Thursday, April 18, 2019

Flying

I was thinking about how people leave Key West after I read a Facebook comment from someone ending their vacation and returning to Canada for the summer. I like to take Rusty to Little Hamaca in the middle of New Town, especially now the winter residents have left and the place is mostly empty as summer heats up. 
Little Hamaca is right next to the airport which as you can see is heavily fenced in along Government Road, the roadway that leads all the way to the back of the city park.  It is actually a peaceful spot wedged between the Riviera Canal and the airport fencing, however you do get to listen to the aircraft coming and going, and aeroplanes are not really peaceful if meditative silence is what you are looking for.
What I mean is, there is open space in the park, trees and shade and room to wander with your dog, and aside from the aero engines there's not much going on among the trees. Little Hamaca used to be renowned as a pick up place for closeted gay men and perhaps it still is for all I know but  Rusty and I walk there unmolested.  
And yet, through the impenetrable fence there is a surprising hive of activity. Planes are taking off and landing all the time. I see helicopters, commercial airliners and tons of private planes coming and going. I used to know an air traffic controller who worked there for a while and to him it was a sleepy little backwater and I suppose he knows what he is talking about but it looks busy to my untrained eye.
I think of all those people in the planes looking back as they leave, some looking forward to their next visit, others lamenting their departure and I suppose some who are glad to be escaping this claustrophobic little island...And as I watch the take offs and struggle to photograph the flying machines in some interesting and previously unimagined way I recognize I am glad to be the one staying behind.  
I cannot say I am a fan of flying in commercial airliners as I find the process dismal and out of my control, thinking of all the lines, the inspections, the lack of dignity in the process. Air travel is a means to an end for me and I would love to cross oceans as a passenger on freighters in my retirement instead of flying. My wife would beat me up if I suggested that but the dream lives on. 
So I feel rather sorry for those in the planes looking back wishing they were here or looking down wishing they were driving and of course I am glad to be the one left behind.
Then there are those planes I might like to fly in like the Dry Tortugas tour planes which fly low over the multicolored waters and give you a short half day to wander the ruins of Fort Jefferson out in the ocean. 
The float planes take off from the airport whence they return in a few hours, but at the fort they land on the water and taxi up to the beach to avoid their passengers getting wet feet.
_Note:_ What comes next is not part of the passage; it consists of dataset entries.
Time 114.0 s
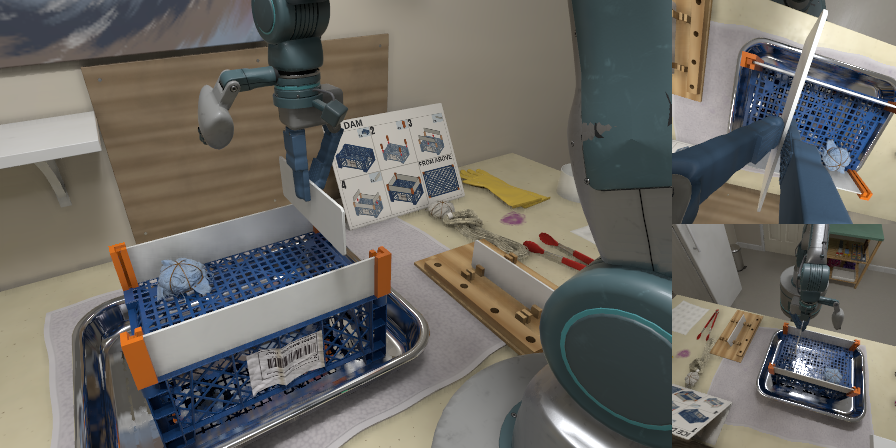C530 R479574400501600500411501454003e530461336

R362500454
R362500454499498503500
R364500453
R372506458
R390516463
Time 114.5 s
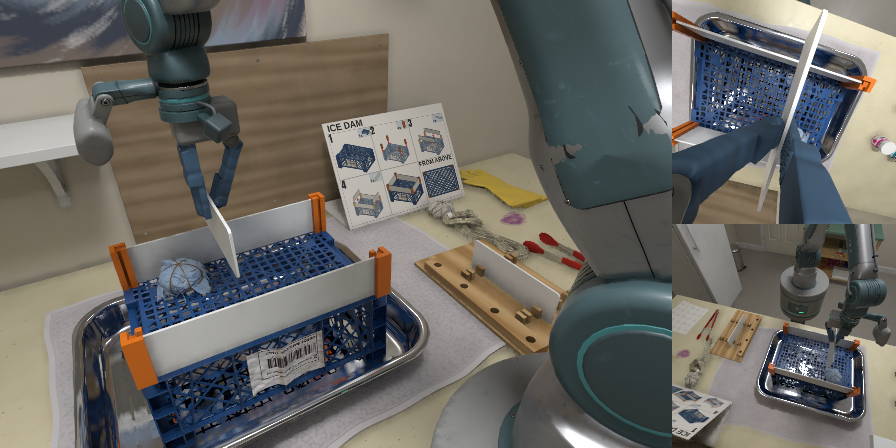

It's actually pretty cool.
 And there are the little privately owned bluebottles buzzing back and forth around the skies, what pilots call "general aviation":
 In between the relatively large machines:
 And I even saw an odd looking experimental type machine take off:
And then there is the plane that will never fly again. It was hijacked to the US during an internal Cuban flight. Instead of being returned to Cuba  a Miami federal judge awarded it as compensation to an exile Cuban family in the city and the plane sits behind the fence in Key West and seems to be slowly fading away. Weird.
And to wrap up this Thursday's look at Key West and the Keys here are a couple of gratuitous dog pictures.
 Rusty enjoying yesterday's sunny afternoon at Little Hamaca City Park.
A dog shadow flitting hither and yon.

Wednesday, April 17, 2019

Roadside Stop

I was early into town so for some reason unknown to my sentient self I pulled over at the western end of Boca Chica Bridge on Highway 1.
 I  saw a plastic bag fluttering out of reach in the median and it put me in mind of one of those Facebook debates over single use plastic bags. My buddy Robert, and eco-warrior was making the case for eliminating plastic bags which was riling some other people up. And there it was all ready to fly off into the water and look like indigestible food for wildlife.
The flats north of the approaches to Stock Island are jet ski country, and I saw a couple of them zipping across flat water:
 I wasn't alone as an angler came round the corner hunting his prey:
I am no fisherman as I fear that pitting my wits against the fish would only result in me coming out second best. I hunt fish at Publix.
The fisherman being hauled hither and yon on the flats boat was more involved with his phone than the scenery. A commonplace nowadays.
 A lovely day in the Lower Keys.
 One more lovely day in fact.
 Not bad for the reptiles either.


 Good to be alive.

Tuesday, April 16, 2019

Frances Street

Standing on White Street at four in the morning. I looked up Angela Street and set up my tripod. 
On the other side of the street, the cemetery, above ground to avoid a high water table of course.
For some reason the night sky over Key West seems particularly velvety and black. The full moon comes around the 19th as I recall so there wasn't a lot of light in the sky last week when I took these pictures. 
I switched between color and black and white.
It was windy which tended to give the palms a little blurry motion effect at slow shutter speeds.
Normally the larger gate on Frances is open during the day but when it's closed, as it is at night it looks rather forbidding:
Frances Street looking north toward Eaton.
And then in color which does not improve it much in my opinion.

Picturesque Key West.


Monday, April 15, 2019

The Studios Portraits

The last of this week's  exhibits I saw at The Studios of Key West on Eaton Street, is the showing of 101 water colors of residents of Key West. 
 It put me strongly in mind of the portrait show I posted here that was on display a while back at the Tropic Cinema. That was a pairing of black and white photos of people a few years apart. 
 Here instead  the artist used a camera lucida a description of which I found on Wikipedia.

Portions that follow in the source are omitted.